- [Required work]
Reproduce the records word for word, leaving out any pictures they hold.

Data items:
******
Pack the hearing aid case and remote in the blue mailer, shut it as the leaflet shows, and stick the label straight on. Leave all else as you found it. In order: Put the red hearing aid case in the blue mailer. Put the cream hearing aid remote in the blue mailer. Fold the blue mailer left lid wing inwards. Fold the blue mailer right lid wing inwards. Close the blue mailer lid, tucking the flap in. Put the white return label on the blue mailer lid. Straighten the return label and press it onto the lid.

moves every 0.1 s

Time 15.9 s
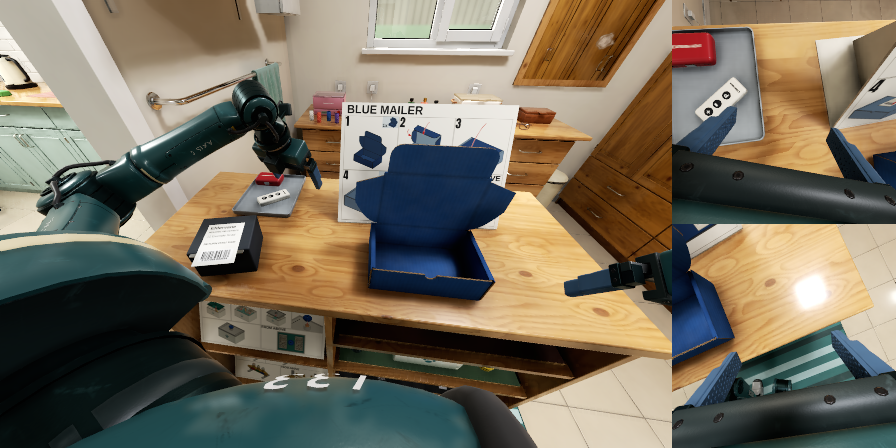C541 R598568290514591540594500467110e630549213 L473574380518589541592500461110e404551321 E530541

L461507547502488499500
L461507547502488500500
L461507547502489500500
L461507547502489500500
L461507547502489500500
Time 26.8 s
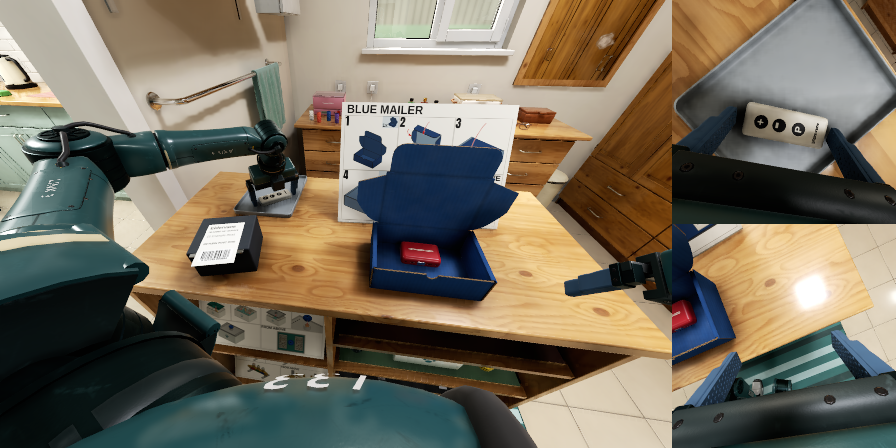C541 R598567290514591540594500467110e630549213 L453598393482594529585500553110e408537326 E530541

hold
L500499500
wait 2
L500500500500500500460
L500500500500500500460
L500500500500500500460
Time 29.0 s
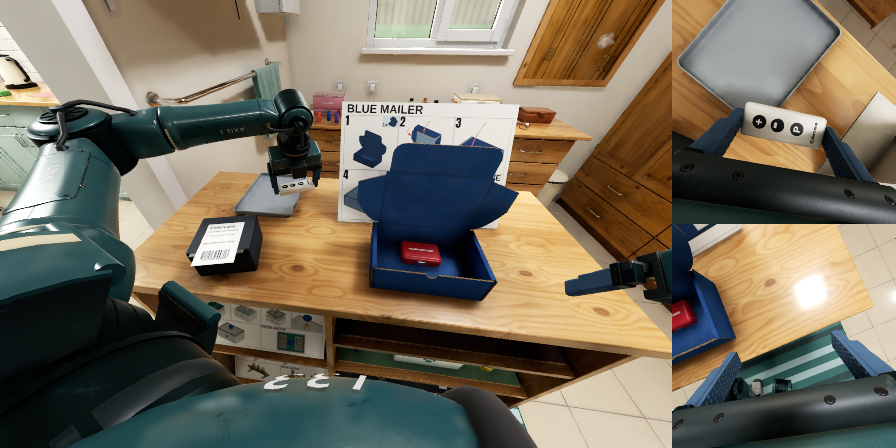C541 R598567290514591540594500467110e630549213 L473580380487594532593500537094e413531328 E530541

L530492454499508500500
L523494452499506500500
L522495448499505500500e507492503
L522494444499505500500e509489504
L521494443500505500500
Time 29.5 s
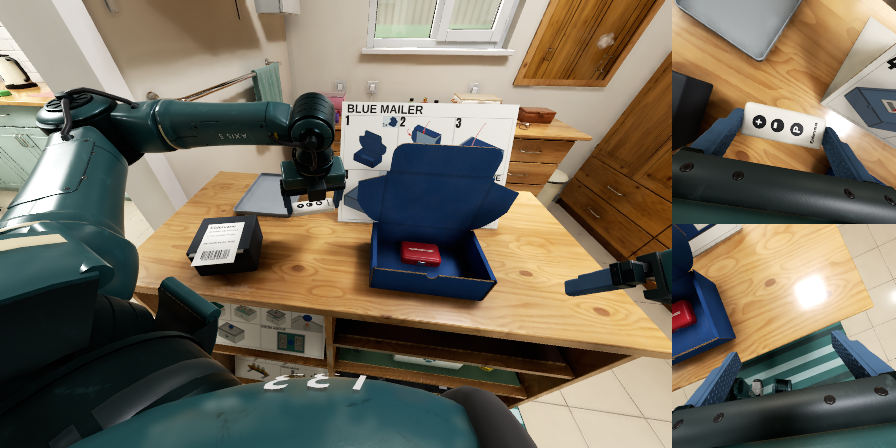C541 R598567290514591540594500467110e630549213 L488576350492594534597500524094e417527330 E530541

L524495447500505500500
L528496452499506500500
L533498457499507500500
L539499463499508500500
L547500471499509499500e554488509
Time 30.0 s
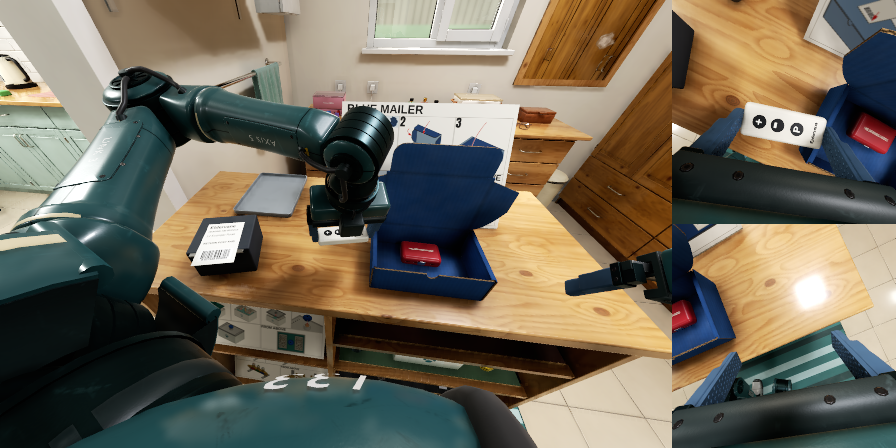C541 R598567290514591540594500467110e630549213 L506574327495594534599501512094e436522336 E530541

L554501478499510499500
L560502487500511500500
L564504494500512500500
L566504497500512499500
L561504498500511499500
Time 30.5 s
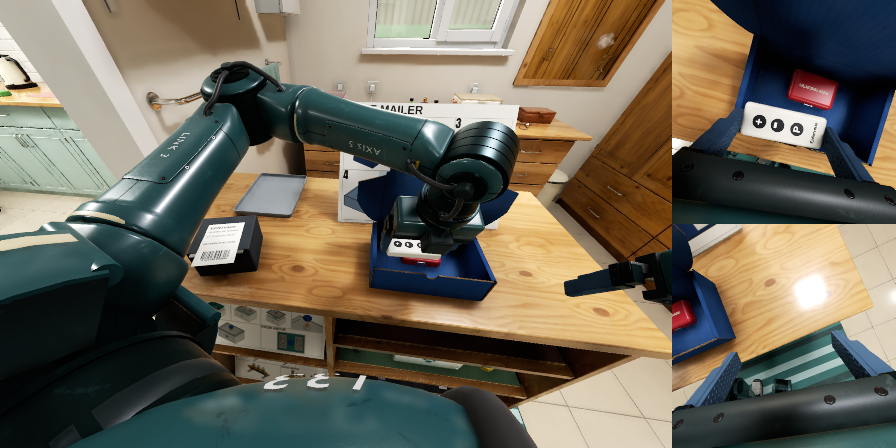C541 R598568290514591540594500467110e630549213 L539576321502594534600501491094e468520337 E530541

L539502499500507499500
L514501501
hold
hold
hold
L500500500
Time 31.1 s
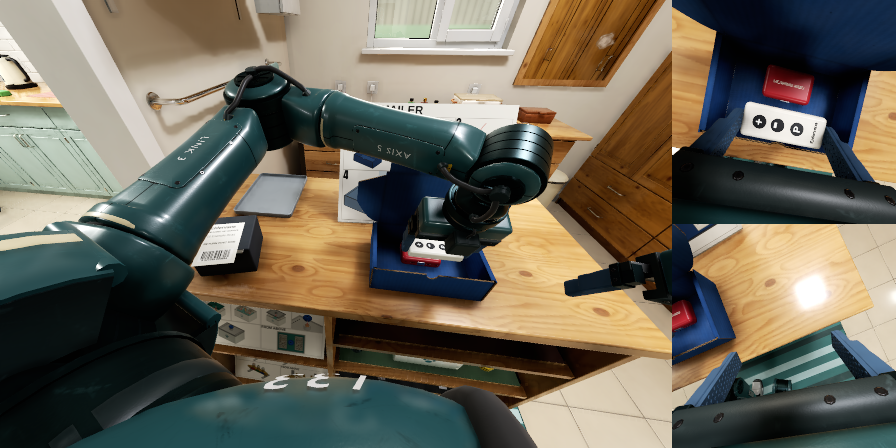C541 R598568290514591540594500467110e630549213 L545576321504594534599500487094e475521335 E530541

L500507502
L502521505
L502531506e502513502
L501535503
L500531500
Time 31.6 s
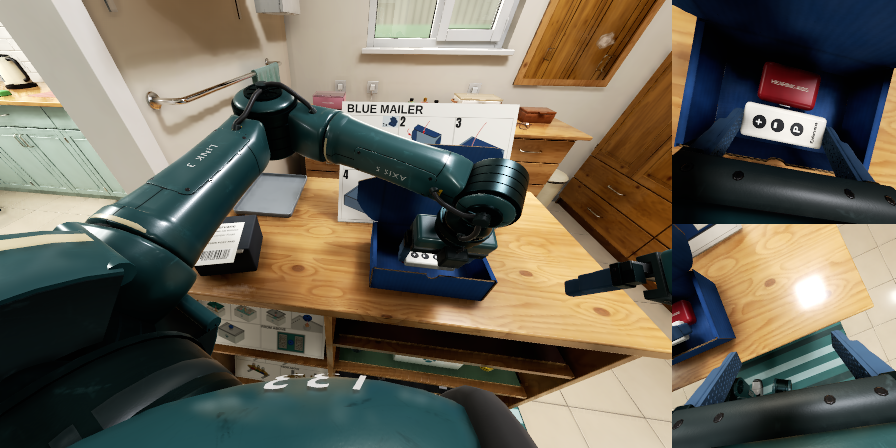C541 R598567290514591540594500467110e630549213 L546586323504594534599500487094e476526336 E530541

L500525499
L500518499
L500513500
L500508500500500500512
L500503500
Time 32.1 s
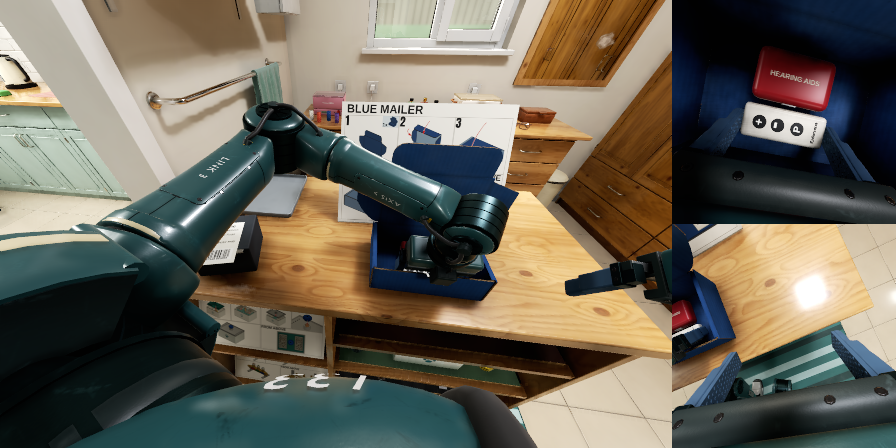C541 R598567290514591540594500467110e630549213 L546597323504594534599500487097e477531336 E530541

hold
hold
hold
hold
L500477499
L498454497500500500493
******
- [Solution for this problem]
Pack the hearing aid case and remote in the blue mailer, shut it as the leaflet shows, and stick the label straight on. Leave all else as you found it. In order: Put the red hearing aid case in the blue mailer. Put the cream hearing aid remote in the blue mailer. Fold the blue mailer left lid wing inwards. Fold the blue mailer right lid wing inwards. Close the blue mailer lid, tucking the flap in. Put the white return label on the blue mailer lid. Straighten the return label and press it onto the lid.

moves every 0.1 s

Time 15.9 s
C541 R598568290514591540594500467110e630549213 L473574380518589541592500461110e404551321 E530541

L461507547502488499500
L461507547502488500500
L461507547502489500500
L461507547502489500500
L461507547502489500500
Time 26.8 s
C541 R598567290514591540594500467110e630549213 L453598393482594529585500553110e408537326 E530541

hold
L500499500
wait 2
L500500500500500500460
L500500500500500500460
L500500500500500500460
Time 29.0 s
C541 R598567290514591540594500467110e630549213 L473580380487594532593500537094e413531328 E530541

L530492454499508500500
L523494452499506500500
L522495448499505500500e507492503
L522494444499505500500e509489504
L521494443500505500500
Time 29.5 s
C541 R598567290514591540594500467110e630549213 L488576350492594534597500524094e417527330 E530541

L524495447500505500500
L528496452499506500500
L533498457499507500500
L539499463499508500500
L547500471499509499500e554488509
Time 30.0 s
C541 R598567290514591540594500467110e630549213 L506574327495594534599501512094e436522336 E530541

L554501478499510499500
L560502487500511500500
L564504494500512500500
L566504497500512499500
L561504498500511499500
Time 30.5 s
C541 R598568290514591540594500467110e630549213 L539576321502594534600501491094e468520337 E530541

L539502499500507499500
L514501501
hold
hold
hold
L500500500
Time 31.1 s
C541 R598568290514591540594500467110e630549213 L545576321504594534599500487094e475521335 E530541

L500507502
L502521505
L502531506e502513502
L501535503
L500531500
Time 31.6 s
C541 R598567290514591540594500467110e630549213 L546586323504594534599500487094e476526336 E530541

L500525499
L500518499
L500513500
L500508500500500500512
L500503500
Time 32.1 s
C541 R598567290514591540594500467110e630549213 L546597323504594534599500487097e477531336 E530541

hold
hold
hold
hold
L500477499
L498454497500500500493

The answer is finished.